In fact, ANZ said the tensions between Saudi Arabia and Iran “will further aggravate the oversupply situation in 2016”.

It will “reduce the likelihood of any collaboration between the two oil majors regarding oil output as Iran re-enters the international market once sanctions are lifted”, the bank said.

According to a Reuters poll, Brent and WTI, currently trading two-thirds below their mid-2014 highs, are likely to average around $50 this year as rising supply meets subdued demand.

Latest data from China, the world’s second biggest oil importer, paints a weak demand picture.

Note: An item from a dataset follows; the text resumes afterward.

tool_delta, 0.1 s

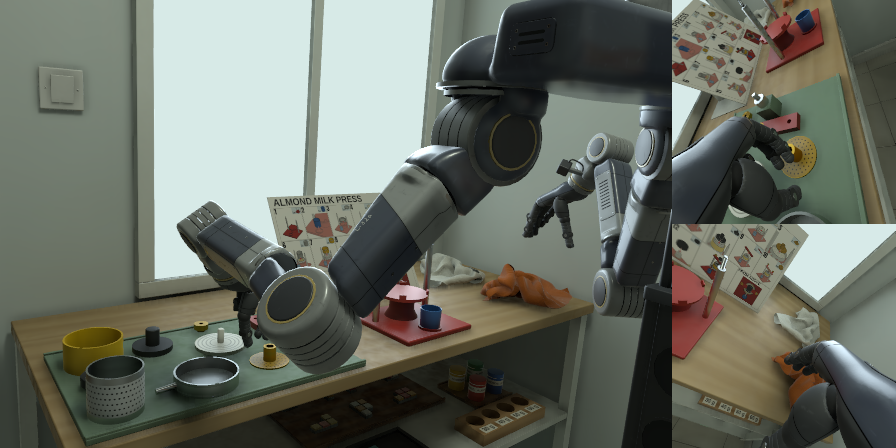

The country’s national rail freight volumes declined by a tenth in 2015, their biggest ever annual decline, raising new questions about how sharply the world’s second largest economy is really slowing.

On the supply side, inventories are already near record levels in United States, the world’s top economy.

Industry group American Petroleum Institute will release storage data later on Tuesday.

With brimming US inventories and tensions in the Middle East, WTI crude could once again flip to a premium versus Brent , analysts said.

"As US crude oil is starting to be exported, we would think that the further widening of spreads into positive region (of WTI over Brent) will come in the coming weeks," brokerage Phillip Futures said.

Congress lifted a four-decade old ban on US crude exports in December and several companies have announced they will soon export cargoes.